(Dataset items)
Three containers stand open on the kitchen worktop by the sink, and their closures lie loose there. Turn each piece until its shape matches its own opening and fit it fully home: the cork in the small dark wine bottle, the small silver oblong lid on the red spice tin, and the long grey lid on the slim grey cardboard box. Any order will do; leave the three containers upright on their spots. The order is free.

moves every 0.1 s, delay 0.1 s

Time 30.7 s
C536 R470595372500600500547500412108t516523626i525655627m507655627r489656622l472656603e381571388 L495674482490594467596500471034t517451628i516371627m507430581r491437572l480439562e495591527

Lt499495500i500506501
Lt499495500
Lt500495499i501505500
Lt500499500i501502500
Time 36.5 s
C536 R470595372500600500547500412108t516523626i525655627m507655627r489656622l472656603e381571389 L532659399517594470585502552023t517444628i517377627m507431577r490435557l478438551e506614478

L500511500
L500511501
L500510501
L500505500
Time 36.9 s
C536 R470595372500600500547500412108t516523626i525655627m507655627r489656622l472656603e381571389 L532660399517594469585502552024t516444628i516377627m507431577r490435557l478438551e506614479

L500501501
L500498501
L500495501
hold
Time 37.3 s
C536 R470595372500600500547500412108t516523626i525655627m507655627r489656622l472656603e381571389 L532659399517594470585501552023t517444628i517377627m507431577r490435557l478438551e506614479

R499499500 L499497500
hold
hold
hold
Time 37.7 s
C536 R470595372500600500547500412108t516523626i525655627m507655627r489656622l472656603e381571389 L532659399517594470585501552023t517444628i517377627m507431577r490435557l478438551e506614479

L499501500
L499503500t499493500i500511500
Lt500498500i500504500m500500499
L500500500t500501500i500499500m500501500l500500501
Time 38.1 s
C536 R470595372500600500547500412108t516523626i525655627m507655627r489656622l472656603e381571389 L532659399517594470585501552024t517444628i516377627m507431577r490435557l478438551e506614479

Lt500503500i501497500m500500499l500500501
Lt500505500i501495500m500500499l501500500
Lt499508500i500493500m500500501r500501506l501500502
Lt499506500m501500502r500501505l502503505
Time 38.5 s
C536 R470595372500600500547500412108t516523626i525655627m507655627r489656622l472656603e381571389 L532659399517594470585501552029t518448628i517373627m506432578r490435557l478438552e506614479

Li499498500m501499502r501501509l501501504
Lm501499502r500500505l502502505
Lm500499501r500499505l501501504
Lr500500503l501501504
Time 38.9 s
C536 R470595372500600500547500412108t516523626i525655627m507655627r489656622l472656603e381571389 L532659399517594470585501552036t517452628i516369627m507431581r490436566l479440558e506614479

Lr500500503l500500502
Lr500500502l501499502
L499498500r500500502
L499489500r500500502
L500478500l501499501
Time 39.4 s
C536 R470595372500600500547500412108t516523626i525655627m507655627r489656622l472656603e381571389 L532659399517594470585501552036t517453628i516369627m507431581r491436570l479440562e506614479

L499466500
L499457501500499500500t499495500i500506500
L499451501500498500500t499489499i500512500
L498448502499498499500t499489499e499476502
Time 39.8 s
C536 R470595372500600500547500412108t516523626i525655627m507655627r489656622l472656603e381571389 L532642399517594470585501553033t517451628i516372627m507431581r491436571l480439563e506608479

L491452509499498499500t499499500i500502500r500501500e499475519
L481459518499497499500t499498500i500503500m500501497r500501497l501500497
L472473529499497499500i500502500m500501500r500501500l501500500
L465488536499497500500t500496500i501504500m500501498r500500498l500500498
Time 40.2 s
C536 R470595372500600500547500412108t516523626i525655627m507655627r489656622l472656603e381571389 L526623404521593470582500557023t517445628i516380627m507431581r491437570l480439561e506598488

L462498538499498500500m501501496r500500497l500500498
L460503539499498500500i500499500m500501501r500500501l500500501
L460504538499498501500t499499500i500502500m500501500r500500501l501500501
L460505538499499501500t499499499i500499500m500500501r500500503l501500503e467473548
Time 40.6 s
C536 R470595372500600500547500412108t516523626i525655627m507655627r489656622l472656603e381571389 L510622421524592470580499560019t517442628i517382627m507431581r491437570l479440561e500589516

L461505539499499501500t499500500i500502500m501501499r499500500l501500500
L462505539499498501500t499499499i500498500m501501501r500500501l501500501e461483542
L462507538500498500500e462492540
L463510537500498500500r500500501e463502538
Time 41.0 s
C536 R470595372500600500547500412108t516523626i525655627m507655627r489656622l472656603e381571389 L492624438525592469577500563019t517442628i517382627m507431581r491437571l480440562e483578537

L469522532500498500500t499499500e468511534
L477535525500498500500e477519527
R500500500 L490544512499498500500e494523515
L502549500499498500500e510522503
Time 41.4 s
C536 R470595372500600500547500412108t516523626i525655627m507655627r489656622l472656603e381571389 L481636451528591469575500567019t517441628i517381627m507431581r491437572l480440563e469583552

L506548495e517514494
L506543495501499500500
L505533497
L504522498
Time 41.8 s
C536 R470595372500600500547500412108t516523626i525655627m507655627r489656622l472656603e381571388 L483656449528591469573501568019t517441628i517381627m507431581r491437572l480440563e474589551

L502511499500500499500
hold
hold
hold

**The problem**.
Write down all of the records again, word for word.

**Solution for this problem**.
Three containers stand open on the kitchen worktop by the sink, and their closures lie loose there. Turn each piece until its shape matches its own opening and fit it fully home: the cork in the small dark wine bottle, the small silver oblong lid on the red spice tin, and the long grey lid on the slim grey cardboard box. Any order will do; leave the three containers upright on their spots. The order is free.

moves every 0.1 s, delay 0.1 s

Time 30.7 s
C536 R470595372500600500547500412108t516523626i525655627m507655627r489656622l472656603e381571388 L495674482490594467596500471034t517451628i516371627m507430581r491437572l480439562e495591527

Lt499495500i500506501
Lt499495500
Lt500495499i501505500
Lt500499500i501502500
Time 36.5 s
C536 R470595372500600500547500412108t516523626i525655627m507655627r489656622l472656603e381571389 L532659399517594470585502552023t517444628i517377627m507431577r490435557l478438551e506614478

L500511500
L500511501
L500510501
L500505500
Time 36.9 s
C536 R470595372500600500547500412108t516523626i525655627m507655627r489656622l472656603e381571389 L532660399517594469585502552024t516444628i516377627m507431577r490435557l478438551e506614479

L500501501
L500498501
L500495501
hold
Time 37.3 s
C536 R470595372500600500547500412108t516523626i525655627m507655627r489656622l472656603e381571389 L532659399517594470585501552023t517444628i517377627m507431577r490435557l478438551e506614479

R499499500 L499497500
hold
hold
hold
Time 37.7 s
C536 R470595372500600500547500412108t516523626i525655627m507655627r489656622l472656603e381571389 L532659399517594470585501552023t517444628i517377627m507431577r490435557l478438551e506614479

L499501500
L499503500t499493500i500511500
Lt500498500i500504500m500500499
L500500500t500501500i500499500m500501500l500500501
Time 38.1 s
C536 R470595372500600500547500412108t516523626i525655627m507655627r489656622l472656603e381571389 L532659399517594470585501552024t517444628i516377627m507431577r490435557l478438551e506614479

Lt500503500i501497500m500500499l500500501
Lt500505500i501495500m500500499l501500500
Lt499508500i500493500m500500501r500501506l501500502
Lt499506500m501500502r500501505l502503505
Time 38.5 s
C536 R470595372500600500547500412108t516523626i525655627m507655627r489656622l472656603e381571389 L532659399517594470585501552029t518448628i517373627m506432578r490435557l478438552e506614479

Li499498500m501499502r501501509l501501504
Lm501499502r500500505l502502505
Lm500499501r500499505l501501504
Lr500500503l501501504
Time 38.9 s
C536 R470595372500600500547500412108t516523626i525655627m507655627r489656622l472656603e381571389 L532659399517594470585501552036t517452628i516369627m507431581r490436566l479440558e506614479

Lr500500503l500500502
Lr500500502l501499502
L499498500r500500502
L499489500r500500502
L500478500l501499501
Time 39.4 s
C536 R470595372500600500547500412108t516523626i525655627m507655627r489656622l472656603e381571389 L532659399517594470585501552036t517453628i516369627m507431581r491436570l479440562e506614479

L499466500
L499457501500499500500t499495500i500506500
L499451501500498500500t499489499i500512500
L498448502499498499500t499489499e499476502
Time 39.8 s
C536 R470595372500600500547500412108t516523626i525655627m507655627r489656622l472656603e381571389 L532642399517594470585501553033t517451628i516372627m507431581r491436571l480439563e506608479

L491452509499498499500t499499500i500502500r500501500e499475519
L481459518499497499500t499498500i500503500m500501497r500501497l501500497
L472473529499497499500i500502500m500501500r500501500l501500500
L465488536499497500500t500496500i501504500m500501498r500500498l500500498
Time 40.2 s
C536 R470595372500600500547500412108t516523626i525655627m507655627r489656622l472656603e381571389 L526623404521593470582500557023t517445628i516380627m507431581r491437570l480439561e506598488

L462498538499498500500m501501496r500500497l500500498
L460503539499498500500i500499500m500501501r500500501l500500501
L460504538499498501500t499499500i500502500m500501500r500500501l501500501
L460505538499499501500t499499499i500499500m500500501r500500503l501500503e467473548
Time 40.6 s
C536 R470595372500600500547500412108t516523626i525655627m507655627r489656622l472656603e381571389 L510622421524592470580499560019t517442628i517382627m507431581r491437570l479440561e500589516

L461505539499499501500t499500500i500502500m501501499r499500500l501500500
L462505539499498501500t499499499i500498500m501501501r500500501l501500501e461483542
L462507538500498500500e462492540
L463510537500498500500r500500501e463502538
Time 41.0 s
C536 R470595372500600500547500412108t516523626i525655627m507655627r489656622l472656603e381571389 L492624438525592469577500563019t517442628i517382627m507431581r491437571l480440562e483578537

L469522532500498500500t499499500e468511534
L477535525500498500500e477519527
R500500500 L490544512499498500500e494523515
L502549500499498500500e510522503
Time 41.4 s
C536 R470595372500600500547500412108t516523626i525655627m507655627r489656622l472656603e381571389 L481636451528591469575500567019t517441628i517381627m507431581r491437572l480440563e469583552

L506548495e517514494
L506543495501499500500
L505533497
L504522498
Time 41.8 s
C536 R470595372500600500547500412108t516523626i525655627m507655627r489656622l472656603e381571388 L483656449528591469573501568019t517441628i517381627m507431581r491437572l480440563e474589551

L502511499500500499500
hold
hold
hold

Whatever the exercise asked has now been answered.